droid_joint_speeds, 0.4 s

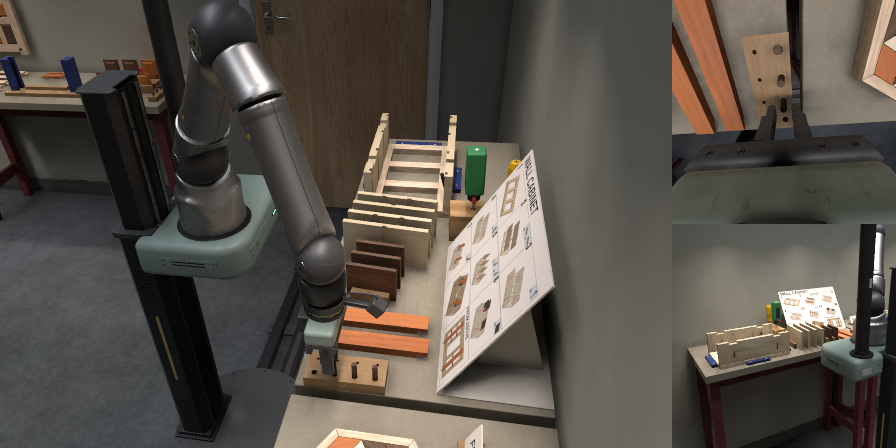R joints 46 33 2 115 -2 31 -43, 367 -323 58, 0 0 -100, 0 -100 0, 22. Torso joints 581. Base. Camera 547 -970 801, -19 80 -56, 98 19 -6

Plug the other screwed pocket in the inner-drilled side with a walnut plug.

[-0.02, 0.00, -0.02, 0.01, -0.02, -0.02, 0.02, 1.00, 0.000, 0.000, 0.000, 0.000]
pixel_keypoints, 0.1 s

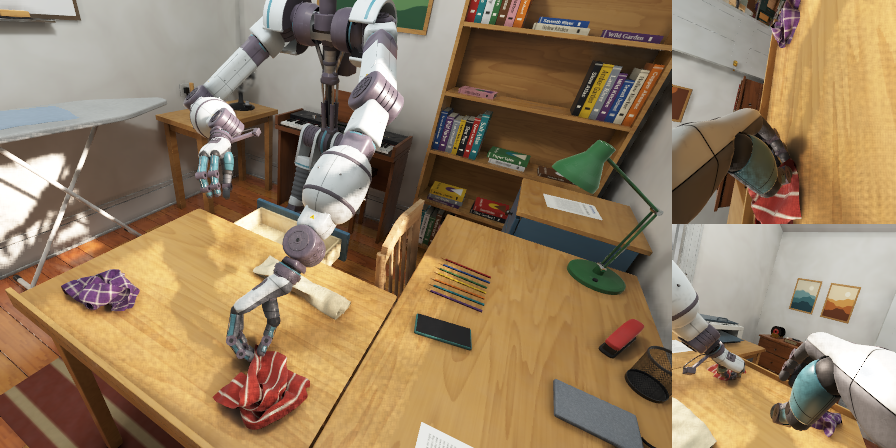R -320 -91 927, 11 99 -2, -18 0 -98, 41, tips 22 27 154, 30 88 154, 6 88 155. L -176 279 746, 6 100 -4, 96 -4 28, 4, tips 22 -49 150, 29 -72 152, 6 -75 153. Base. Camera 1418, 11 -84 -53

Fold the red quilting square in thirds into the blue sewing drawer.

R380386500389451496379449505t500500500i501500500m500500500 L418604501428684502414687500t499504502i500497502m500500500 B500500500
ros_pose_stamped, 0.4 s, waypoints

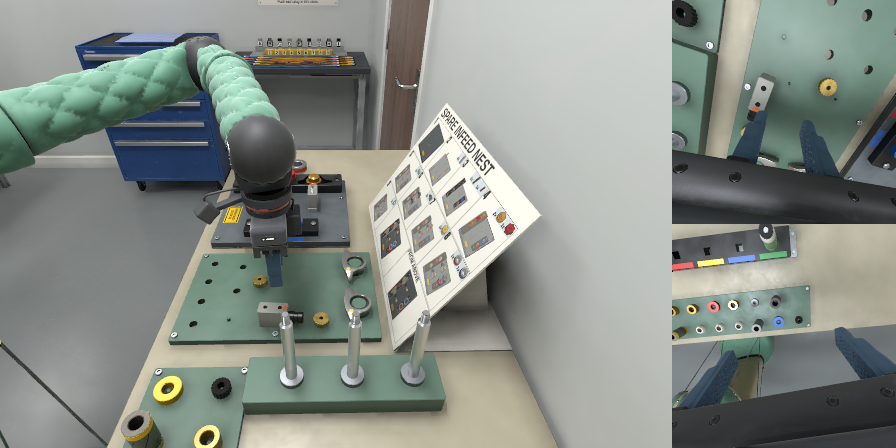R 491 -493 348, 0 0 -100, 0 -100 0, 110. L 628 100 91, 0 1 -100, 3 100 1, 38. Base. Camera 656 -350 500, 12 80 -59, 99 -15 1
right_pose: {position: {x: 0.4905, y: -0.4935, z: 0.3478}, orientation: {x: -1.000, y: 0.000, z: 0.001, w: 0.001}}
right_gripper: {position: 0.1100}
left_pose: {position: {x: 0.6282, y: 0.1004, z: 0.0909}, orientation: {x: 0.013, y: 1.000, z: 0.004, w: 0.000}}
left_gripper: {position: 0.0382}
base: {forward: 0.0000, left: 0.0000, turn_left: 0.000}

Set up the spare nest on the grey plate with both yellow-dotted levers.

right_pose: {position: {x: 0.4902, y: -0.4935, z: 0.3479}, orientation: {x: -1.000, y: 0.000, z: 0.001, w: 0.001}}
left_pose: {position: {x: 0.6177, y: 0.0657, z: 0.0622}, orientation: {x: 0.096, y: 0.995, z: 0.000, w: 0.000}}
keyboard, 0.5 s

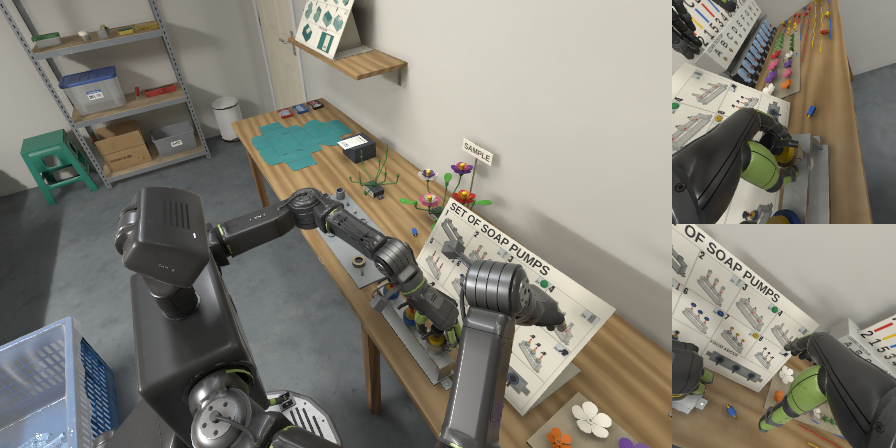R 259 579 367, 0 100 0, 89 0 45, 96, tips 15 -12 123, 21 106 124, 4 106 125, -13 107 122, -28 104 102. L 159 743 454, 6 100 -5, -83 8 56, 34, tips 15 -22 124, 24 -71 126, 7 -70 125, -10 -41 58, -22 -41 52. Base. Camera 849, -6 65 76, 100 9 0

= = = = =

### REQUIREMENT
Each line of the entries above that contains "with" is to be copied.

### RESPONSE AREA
Plug the other screwed pocket in the inner-drilled side with a walnut plug.
Set up the spare nest on the grey plate with both yellow-dotted levers.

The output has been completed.